The problem, he explained, is that “People can’t see nature as an asset class, and it’s partly because we don’t have a definable class like we do for carbon. But there are still several ways to do it.” 

How can we protect the integrity of the ecological function of nature for generations to come without just continuously selling and trading it?

Forever Wild is developing models around this, structuring a “unit of nature”. 

While valuing biodiversity is extremely difficult and complex, Forever Wild has created “a unitised structure of effort to lead to a given outcome. We can value the management effort to produce an outcome for biodiversity.” 

“We value the management effort, and we can unitise that. So we assess management effort for threatened species or for an entire ecosystem. We can cost how much it will be to get from point A to point B, or even just to protect it in its current state. 

“That can be unitised and sold as a product, can be sold as an actual unit itself, or we can staple it to a property, to the management of a property, and can onsell it. 

“It is a way to use the system; to bring nature in as a valuable asset. The goal is to simultaneously protect and leverage the vast natural capital of the Earth’s last remaining wildernesses.” 

Investment opportunity

The initiative comprises a core charity linked to profit-for-purpose companies. These companies are the investable vehicles for asset acquisition and co-designed business activities.

Forever Wild is seeking two things from investors — investment in the current opportunity, as summarised below, as well as longer term investment into the Forever Wild initiative and the profit-for-purpose vehicles that it creates. 

The Forever Wild initiative currently has three large-scale properties (225,000 hectares) in Queensland and Western Australia with three primary business lines — carbon, biodiversity and sustainable agriculture. 

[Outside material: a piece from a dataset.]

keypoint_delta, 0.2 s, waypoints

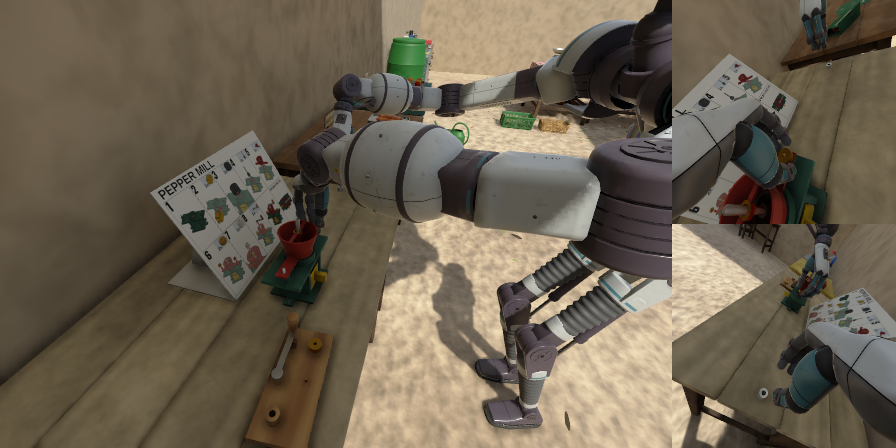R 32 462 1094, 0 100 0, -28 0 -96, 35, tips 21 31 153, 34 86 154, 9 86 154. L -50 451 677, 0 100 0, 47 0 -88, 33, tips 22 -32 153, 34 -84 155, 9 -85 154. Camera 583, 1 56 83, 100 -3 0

Its goal is to have 20,000 square kilometres, or 2 million hectares, under management in Australia by 2023, plus 5,000 square kilometres (500,000 hectares) under management internationally (Africa and South America).

Forever Wild is now looking to scale the business model with the acquisition of a pastoral station in the Western Deserts, with subsequent properties in Queensland and WA in the pipeline.

Pastoral Station 

Forever Wild is currently seeking to raise A$3 million as part of its Western Deserts Program. The funding will support large pastoral station in Western Australia, where it will operate three main business lines: 

1. Carbon: An existing, unconditional Carbon Project registered with the Emissions Reduction Fund (ERF) and has an eEstimated 260,000 ACCUs remaining. 

2. Biodiversity: Additional monetizable 260,000+ biodiversity units via an existing agreement with a biodiversity trading company. 

3. Sustainable Agriculture/Cattle: Cattle herd including breeding Santa Gertrudis, with grazing rights over an additional 225,000ha (560,000 acres) on adjoining stations, including the highly productive Salt Bush land types.  The station’s Heritage Homestead also has strong tourism potential.